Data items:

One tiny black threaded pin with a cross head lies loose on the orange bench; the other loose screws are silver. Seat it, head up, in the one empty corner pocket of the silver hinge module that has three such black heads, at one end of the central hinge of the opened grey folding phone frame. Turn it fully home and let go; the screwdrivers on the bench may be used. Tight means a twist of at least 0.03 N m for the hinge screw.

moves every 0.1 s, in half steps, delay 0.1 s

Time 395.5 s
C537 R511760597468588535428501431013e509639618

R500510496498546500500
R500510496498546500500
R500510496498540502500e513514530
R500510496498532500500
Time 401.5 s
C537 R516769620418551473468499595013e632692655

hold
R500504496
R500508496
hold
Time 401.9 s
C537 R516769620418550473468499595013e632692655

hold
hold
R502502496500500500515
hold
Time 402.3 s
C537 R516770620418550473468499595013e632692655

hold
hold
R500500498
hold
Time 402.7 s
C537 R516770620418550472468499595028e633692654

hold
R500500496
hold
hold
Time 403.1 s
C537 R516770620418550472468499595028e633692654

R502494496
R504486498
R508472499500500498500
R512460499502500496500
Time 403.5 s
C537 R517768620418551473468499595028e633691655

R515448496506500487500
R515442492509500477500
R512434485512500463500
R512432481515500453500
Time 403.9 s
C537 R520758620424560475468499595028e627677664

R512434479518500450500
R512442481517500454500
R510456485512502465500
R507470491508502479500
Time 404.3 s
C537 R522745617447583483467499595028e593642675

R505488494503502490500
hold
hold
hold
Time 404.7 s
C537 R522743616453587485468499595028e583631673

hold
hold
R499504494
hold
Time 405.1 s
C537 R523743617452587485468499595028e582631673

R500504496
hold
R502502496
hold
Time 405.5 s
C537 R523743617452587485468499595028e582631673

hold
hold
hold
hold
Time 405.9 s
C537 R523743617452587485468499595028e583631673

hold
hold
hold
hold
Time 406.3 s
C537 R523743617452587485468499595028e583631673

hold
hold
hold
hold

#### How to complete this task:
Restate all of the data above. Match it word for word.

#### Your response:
One tiny black threaded pin with a cross head lies loose on the orange bench; the other loose screws are silver. Seat it, head up, in the one empty corner pocket of the silver hinge module that has three such black heads, at one end of the central hinge of the opened grey folding phone frame. Turn it fully home and let go; the screwdrivers on the bench may be used. Tight means a twist of at least 0.03 N m for the hinge screw.

moves every 0.1 s, in half steps, delay 0.1 s

Time 395.5 s
C537 R511760597468588535428501431013e509639618

R500510496498546500500
R500510496498546500500
R500510496498540502500e513514530
R500510496498532500500
Time 401.5 s
C537 R516769620418551473468499595013e632692655

hold
R500504496
R500508496
hold
Time 401.9 s
C537 R516769620418550473468499595013e632692655

hold
hold
R502502496500500500515
hold
Time 402.3 s
C537 R516770620418550473468499595013e632692655

hold
hold
R500500498
hold
Time 402.7 s
C537 R516770620418550472468499595028e633692654

hold
R500500496
hold
hold
Time 403.1 s
C537 R516770620418550472468499595028e633692654

R502494496
R504486498
R508472499500500498500
R512460499502500496500
Time 403.5 s
C537 R517768620418551473468499595028e633691655

R515448496506500487500
R515442492509500477500
R512434485512500463500
R512432481515500453500
Time 403.9 s
C537 R520758620424560475468499595028e627677664

R512434479518500450500
R512442481517500454500
R510456485512502465500
R507470491508502479500
Time 404.3 s
C537 R522745617447583483467499595028e593642675

R505488494503502490500
hold
hold
hold
Time 404.7 s
C537 R522743616453587485468499595028e583631673

hold
hold
R499504494
hold
Time 405.1 s
C537 R523743617452587485468499595028e582631673

R500504496
hold
R502502496
hold
Time 405.5 s
C537 R523743617452587485468499595028e582631673

hold
hold
hold
hold
Time 405.9 s
C537 R523743617452587485468499595028e583631673

hold
hold
hold
hold
Time 406.3 s
C537 R523743617452587485468499595028e583631673

hold
hold
hold
hold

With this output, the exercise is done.